The fins may be surface coated to prevent oxidizing of the substrate material. If the fins are coated, the surface coating may be an anodic coating thereon as previously described, namely of a platinum group metal selected from the group consisting of platinum, palladium, iridium, ruthenium, osmium or rhodium and alloys thereof, or of a platinum group metal oxide selected from the group consisting of oxides of ruthenium, rhodium, palladium, osmium, iridium, and platinum.

In the second embodiment of the bipolar electrode, the electrically non-conductive material may comprise a material selected from the group consisting of polyvinyl chloride, heat-resistant polyvinyl chloride, polyethylene, polypropylene, silicone rubber, polytetrafluoroethylene, polychlorotrifluoroethylene, polyvinylidene fluoride, polyvinyl dichloride (PVDC), KYNAR™, or KEL-F™. Such material may be in sheet form, which may be folded and interwoven with the tongues and grooves to extend along the side faces of one metal electrode; or it may be in the form of a solid profile embracing a side edge and two adjacent side faces of one such bipolar metal electrode.

GENERALIZED DESCRIPTION OF THE INVENTION

In the electrode of this invention, the anode is one part of the electrode and the cathode is an integral part of the same electrode. Accordingly, the "connection" between such parts provides low electrical resistance, no significant deterioration with time, and structural strength for handling and use.

As is well known, anode materials for bipolar electrodes usually use valve metals. Valve metals are metals which form non-conductive oxides which are resistant to the anolyte. Valve metals are used, conventionally, because they are dimensionally stable.
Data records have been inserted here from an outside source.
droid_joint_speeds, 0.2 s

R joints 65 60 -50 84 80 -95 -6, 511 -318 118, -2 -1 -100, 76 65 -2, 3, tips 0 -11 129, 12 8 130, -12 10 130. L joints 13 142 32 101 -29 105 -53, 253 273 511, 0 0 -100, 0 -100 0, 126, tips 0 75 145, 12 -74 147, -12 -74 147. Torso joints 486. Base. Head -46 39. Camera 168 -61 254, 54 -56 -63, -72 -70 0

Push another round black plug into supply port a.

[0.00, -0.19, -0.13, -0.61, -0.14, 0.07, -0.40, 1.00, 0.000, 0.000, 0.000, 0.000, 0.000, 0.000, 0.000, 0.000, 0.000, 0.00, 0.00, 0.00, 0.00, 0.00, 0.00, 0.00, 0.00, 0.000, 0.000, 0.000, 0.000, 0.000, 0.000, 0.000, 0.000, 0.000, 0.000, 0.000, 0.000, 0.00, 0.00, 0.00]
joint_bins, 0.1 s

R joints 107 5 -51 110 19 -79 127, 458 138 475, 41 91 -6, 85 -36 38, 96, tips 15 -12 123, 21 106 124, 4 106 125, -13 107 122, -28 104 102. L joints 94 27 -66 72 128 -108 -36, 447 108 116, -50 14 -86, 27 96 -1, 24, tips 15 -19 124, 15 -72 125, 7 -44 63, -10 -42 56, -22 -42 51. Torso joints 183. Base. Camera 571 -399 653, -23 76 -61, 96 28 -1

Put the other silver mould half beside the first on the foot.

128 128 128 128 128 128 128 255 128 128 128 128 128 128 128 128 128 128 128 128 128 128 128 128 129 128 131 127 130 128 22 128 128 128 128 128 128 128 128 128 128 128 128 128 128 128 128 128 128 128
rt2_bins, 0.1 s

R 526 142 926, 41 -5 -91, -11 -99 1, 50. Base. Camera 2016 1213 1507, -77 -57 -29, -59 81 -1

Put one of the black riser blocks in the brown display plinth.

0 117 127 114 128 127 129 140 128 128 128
Typical such anode materials are titanium, tantalum, zirconium, niobium, hafnium, tungsten or tantalum or an alloy of one or more of these metals. The foundation body of the anode material may also include an electrically conductive surface, for example, of a platinum metal, or a platinum metal oxide, or a conductive metal oxide or oxide mixture resistant to the anolyte. In any event, the anode should be formed with, or have a coating of, an anodically-active material, i.e., a material capable of operating as an anode, and capable of passing an electrical current without passivating and without rapidly dissolving.

The material for the cathode in such bipolar electrodes was selected from an electrically-conductive substance which is resistant to the catholyte; this is usually steel, stainless steel, nickel, iron, or alloys of the above metals, or iron alloys containing nickel, chromium, molybdenum or carbon. The cathode, like the anode, is preferably made from flat sheet or plates.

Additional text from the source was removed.